The MUSTs feel too strong here, since there are surely deployments and
streams
of data where encryption, whilst beneficial, isn't an absolute
requirement?

In addition "MUST be used by implementations and MUST be configured
by
administrators" also seem to conflict, i.e., if the implementation
must use it
then why would an administrator have to enable it?

I believe this is a duplicate of an issue that other folks have already
raised:

https://github.com/yaronf/I-D/issues/437

At https://github.com/yaronf/I-D/pull/461 I'm proposing the following text:

###

When TLS-only communication is available for a certain protocol, it MUST
be supported by implementations and MUST be configured by administrators
in preference to a dynamic upgrade method.

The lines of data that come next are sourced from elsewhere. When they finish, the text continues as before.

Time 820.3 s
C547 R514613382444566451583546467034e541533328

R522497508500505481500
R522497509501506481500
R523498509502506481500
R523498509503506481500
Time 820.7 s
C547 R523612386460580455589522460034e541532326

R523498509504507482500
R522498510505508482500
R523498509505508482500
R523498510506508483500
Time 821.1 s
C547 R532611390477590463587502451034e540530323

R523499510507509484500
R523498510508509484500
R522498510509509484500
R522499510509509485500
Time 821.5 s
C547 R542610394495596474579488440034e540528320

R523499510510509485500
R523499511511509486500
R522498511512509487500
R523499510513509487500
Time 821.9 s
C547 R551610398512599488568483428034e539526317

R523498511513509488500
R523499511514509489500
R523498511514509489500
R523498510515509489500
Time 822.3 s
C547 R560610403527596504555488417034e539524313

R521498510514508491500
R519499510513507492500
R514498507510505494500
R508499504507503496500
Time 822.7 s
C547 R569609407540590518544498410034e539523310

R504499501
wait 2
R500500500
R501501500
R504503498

When a protocol only supports
dynamic upgrade, implementations MUST provide a way for administrators
to set a strict local policy that forbids use of plaintext in the
absence of a negotiated TLS channel, and administrators MUST use this
policy.

I appreciate that the context of this text is the upgrade case (which makes 
sense), but I'm still able to read this text as casting a wider net than 
hopefully intended.  I.e., I'm still concerned that someone could quote this 
text to say that unencrypted comms is strictly not allowed anywhere, whenever a 
TLS version of the protocol exists, and whilst I entirely agree that using TLS 
is appropriate in the vast majority of places, I'm not convinced that is 
everywhere.

If people want to run unencrypted communications, that's their business, but this document is about how best to use TLS once you've chosen to do so, not about whether to use TLS in the first place.

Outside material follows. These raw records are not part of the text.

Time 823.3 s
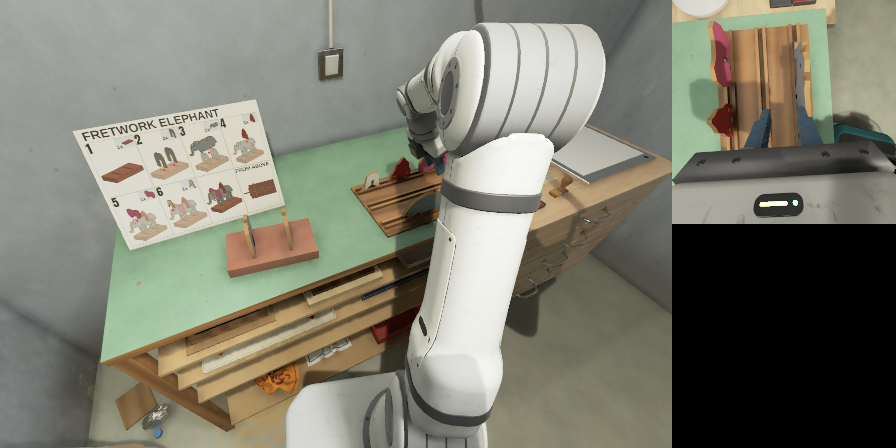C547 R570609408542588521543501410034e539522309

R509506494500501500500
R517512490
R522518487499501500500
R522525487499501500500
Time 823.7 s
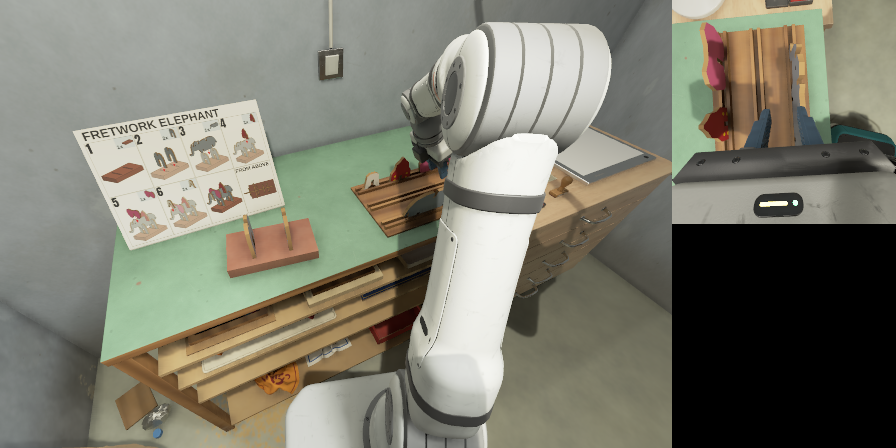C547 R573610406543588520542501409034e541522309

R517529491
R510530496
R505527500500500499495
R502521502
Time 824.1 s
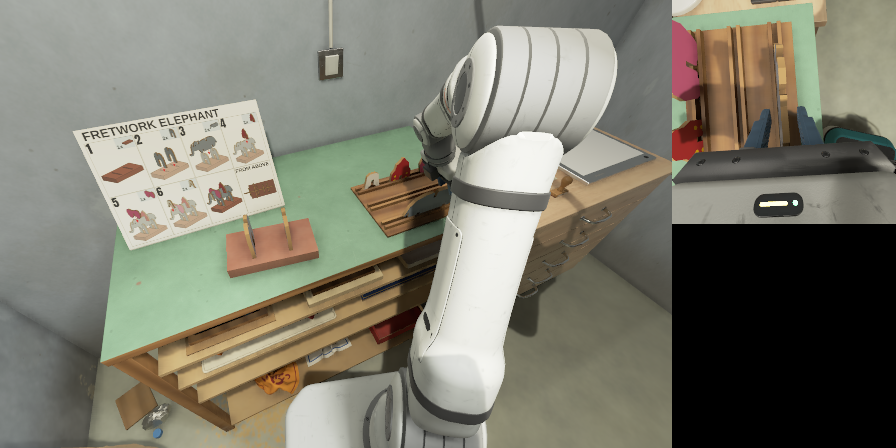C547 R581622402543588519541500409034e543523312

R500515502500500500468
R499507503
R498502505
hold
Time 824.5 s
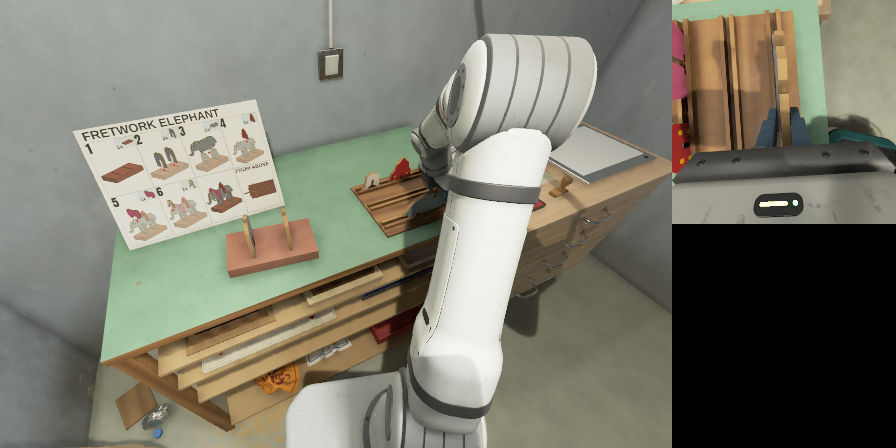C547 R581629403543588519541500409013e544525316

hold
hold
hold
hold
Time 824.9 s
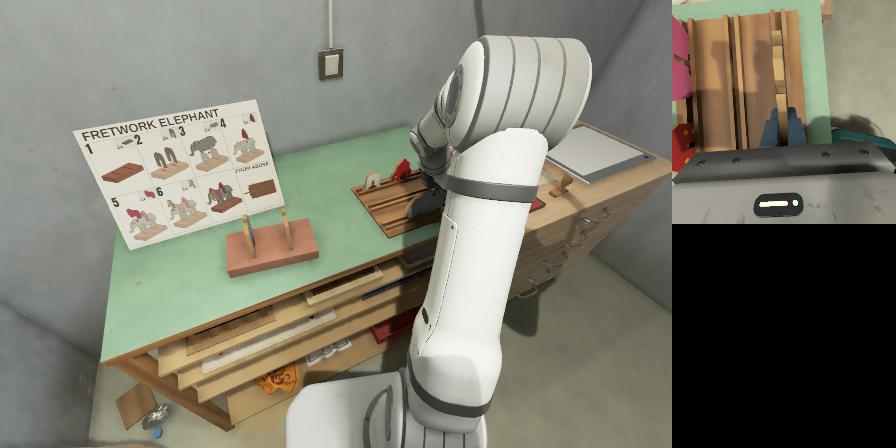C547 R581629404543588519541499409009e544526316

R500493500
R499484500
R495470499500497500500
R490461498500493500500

Hence, I wonder whether we could restructure the first sentence to ensure that 
it's scope if focused purely on the upgrade scenario.  I.e., I suggest 
something like the following for the first sentence:

"When a protocol defines both a dynamic upgrade method and a separate TLS-only 
channel, then the separate TLS-only channel MUST be supported by implementations and MUST 
be configured by administrators to be used in preference to the dynamic upgrade 
method."

That's what we were trying to say, so your phrasing seems fine to me. However, I feel that "channel" could be confusing and would prefer "method" in both cases.